Congress mandated the National Food Service Management Institute (NFSMI) to conduct applied research activities that provide information to improve the quality and cost effectiveness of Child Nutrition Programs (CNPs). Among the research activities that have relevance to CNPs is the use of analytical techniques involving current technology to solve day-to-day operational problems. Engineering and other professions have used these methods for several decades.
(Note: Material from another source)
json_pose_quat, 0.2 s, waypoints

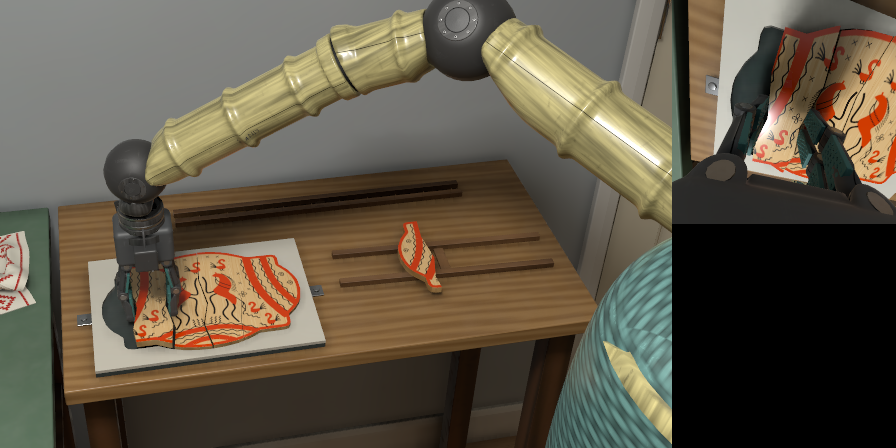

This study was initiated to determine the feasibility of using computer simulation techniques to answer questions associated with customer service in CNPs. Results suggested that although the exacting procedures of computer simulation methodology present many challenges, simulation does have relevance in solving CNP operational problems.
RESEARCH
Computer simulation has been used in foodservice management since the 1960s, but it has not been applied to the CNP arena. Simulation is a process that uses a computer to design a model of a real system. We use computer models to learn something about a real life situation that cannot be altered directly, either because the system does not yet exist or it is too difficult to change just for experimental purposes. Simulation models can help explain, understand, or improve a system. The purpose of simulation modeling is to help the decision maker solve a problem.
Objectives
The purpose of the NFSMI's research focus on computer simulation was to explore applications in school foodservice operations. The specific objectives of this study were to:
Method Research Site
To build a computer simulation model, we needed to document times associated with service procedures in an actual school cafeteria. One district school foodservice director from a small school district agreed to allow data collection for the research study. Children in grades four through six attended this elementary school. The menu consisted of choices of entrees, vegetables, and fruit items each day. The foodservice staff placed at least one menu item on the compartment tray and the students picked up the other food items. We videotaped the lunch period and recorded the time required for students to receive a compartment tray; pick up food items, such as milk; and be processed by a cashier. Additional time data were recorded on the frequency and duration of food pan changes, the time between food pan changes, and the time to serve teachers.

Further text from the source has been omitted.